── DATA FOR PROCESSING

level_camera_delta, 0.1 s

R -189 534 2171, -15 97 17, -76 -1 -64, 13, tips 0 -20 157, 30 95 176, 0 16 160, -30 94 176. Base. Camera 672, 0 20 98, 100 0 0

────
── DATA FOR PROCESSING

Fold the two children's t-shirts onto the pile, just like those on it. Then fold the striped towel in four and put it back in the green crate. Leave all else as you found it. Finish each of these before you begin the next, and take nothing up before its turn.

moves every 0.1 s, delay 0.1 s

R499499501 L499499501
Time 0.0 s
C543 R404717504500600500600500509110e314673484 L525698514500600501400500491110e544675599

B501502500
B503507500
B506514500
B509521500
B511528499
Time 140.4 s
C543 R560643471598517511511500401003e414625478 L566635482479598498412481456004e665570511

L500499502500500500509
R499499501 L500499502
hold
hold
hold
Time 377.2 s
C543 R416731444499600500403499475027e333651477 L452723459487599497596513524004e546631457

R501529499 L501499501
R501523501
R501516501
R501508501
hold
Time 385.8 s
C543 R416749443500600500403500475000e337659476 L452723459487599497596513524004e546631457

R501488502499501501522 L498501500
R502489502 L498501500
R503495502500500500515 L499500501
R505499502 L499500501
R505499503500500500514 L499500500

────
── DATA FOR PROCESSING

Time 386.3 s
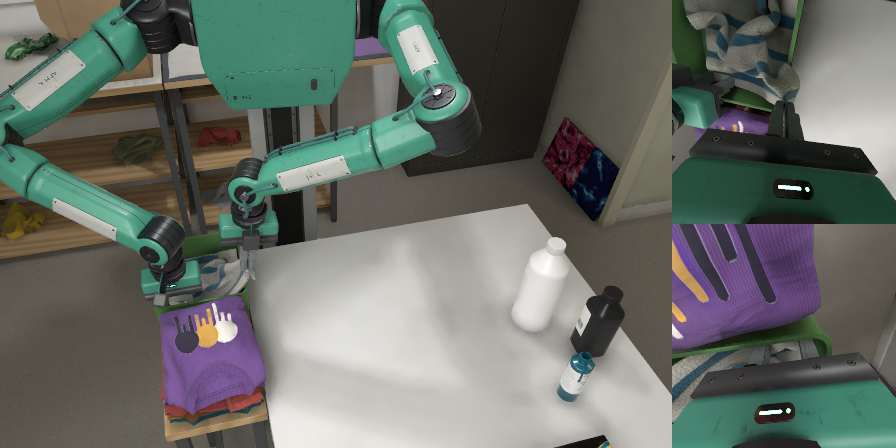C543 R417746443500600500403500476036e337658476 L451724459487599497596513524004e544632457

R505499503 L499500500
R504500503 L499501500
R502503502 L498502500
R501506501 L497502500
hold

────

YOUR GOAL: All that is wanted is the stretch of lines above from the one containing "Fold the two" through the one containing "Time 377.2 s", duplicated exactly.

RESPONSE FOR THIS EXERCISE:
Fold the two children's t-shirts onto the pile, just like those on it. Then fold the striped towel in four and put it back in the green crate. Leave all else as you found it. Finish each of these before you begin the next, and take nothing up before its turn.

moves every 0.1 s, delay 0.1 s

R499499501 L499499501
Time 0.0 s
C543 R404717504500600500600500509110e314673484 L525698514500600501400500491110e544675599

B501502500
B503507500
B506514500
B509521500
B511528499
Time 140.4 s
C543 R560643471598517511511500401003e414625478 L566635482479598498412481456004e665570511

L500499502500500500509
R499499501 L500499502
hold
hold
hold
Time 377.2 s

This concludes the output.